09.02.16

The 10 best innovative electronic tracks, according to A Guy Called Gerald

Engrained in all house music enthusiasts inner-workings, Voodoo Ray still sounds as fresh as the day it was made. A Manchester native and one of the founding fathers of acid house, A Guy Called Gerald is the genre-shattering, psyche-busting, peak-time hero of the UK house music scene. Decades later, he's still trailblazing with nothing to lose – remaining at the top of his game whilst spreading the seed of his 'True School' manifesto. Inspired by artists as far and wide as Arthur Russell to Armando; the sound of his original productions, as well as his work in 808 State, have shaped dance music as we know it. 

Ahead of forthcoming appearance at Motion, Bristol later this month and reppin' in his native Manchester for the Red Bull Culture Clash in March, A Guy Called Gerald took the reins of our 10 best series to spread a little knowledge. An undeniably colossal innovator, he shares some of the most innovative moments in electronic music history, ranging from Ryuichi Sakamoto's early adventures into heady experimental electronica to the jagged electro-funk breaks of T La Rock.

In his own words:

"This is the music that put me on my slightly different electronic musical path.
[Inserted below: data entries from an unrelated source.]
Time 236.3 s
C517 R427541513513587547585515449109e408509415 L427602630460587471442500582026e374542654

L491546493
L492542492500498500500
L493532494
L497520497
These were exciting times, where the music technology was just coming into its own for the electronic producers of the '80s.  Every day it seemed more and more like the sky was the limit. If you could imagine there was a time where there were no computers and the only samplers that were available cost the price of your average house. Try and imagine how you would make one of these tracks without a computer."

With that in mind, read the list below and listen seamlessly via our YouTube playlist.

01. Ryuchi Sakamoto Riot In Lagos (1980)

A Guy Called Gerald: "There wasn't a lot of artificial sounding music around at this time. So picture a young kid who's grown up listening to all sorts of different music intrigued by King Tubby, dub and what was happening in sound system music at the time. So imagine that young man hearing this tune coming out of Japan."

02. Extra T's E.T. Boogie [Original 12" Version] (1982)

A Guy Called Gerald: "The syncopation in the drum programming definitely came from funk and I can almost feel a robot version of P-Funk. They took P-Funk to another galaxy."

03. Hashim Al-Naafiysh (The Soul) (1983)

A Guy Called Gerald: "There were so many electro tunes all of a sudden. This was the time when I decided to depart from DJing and begin producing. This was a serious battle tune. I felt up until this track, it seemed like there were a lot of Planet Rock copies. It was different because the scratching made it raw and edgy and the string smoothed it out at parts creating more of a symphony. I salute you Hashim."

04. WARP 9 Light Years Away Dub (1983)

A Guy Called Gerald: "Approaching electro from a minimal point. I love the instrumental but you should still check out the vocal version. It was one of the first tracks I heard that was just drum machines. There was no messing around."

05. C.O.D In The Bottle (1983)

A Guy Called Gerald: "This was a remake of the soul and blues of Gil Scott Heron's The Bottle. It pointed out to me the possibility of using machines for creating a new type of soul."

06. Jonzun Crew Pack Jam (1983)

A Guy Called Gerald: "Body-popping music. Most of the music that came out at this time used similar machines, but this track seemed to have a certain theme or story. It pushed imaginations."

07. T La Rock & Jazzy Jay It’s Yours (1984)

A Guy Called Gerald: "The first time I heard this everything from my bass orientated background made sense in an electro-funk world. It just locked. Everything was clear. I was chomping at the bit to get hold of a drum machine."

08. Schoolly D I Don’t Like Rock N Roll (1985)

A Guy Called Gerald: "This was out round about the time I bought my first 808, so I knew the sounds well. From this I learnt the drum machine was just a raw product and effects processing was also an instrument."

09. Mantronix Get Stupid (1985)

A Guy Called Gerald: "This was one of the first tracks I heard where the sampler was used in the same way as you would cut and scratch a record. Mantronix was one of my greatest teachers and the original dance music producer.  For me he cemented the idea that electronic was a full dynamic spectrum. Not divided by tribes or genre. Check Mantronix's Got To Have Your Love."

10. Just Ice Cold Gettin' Dumb II (1987)

A Guy Called Gerald: "This was the first gangsta rapper. Again Mantronix production paints a perfect base for the personality of the artist and I try to adopt this idea when doing remixes. Before I even used a sampler I knew exactly what it was about and what to do with it by listening to this track."

A Guy Called Gerald plays Motion in Bristol on February 20th (info) and Red Bull Culture Clash in Manchester on March 10th.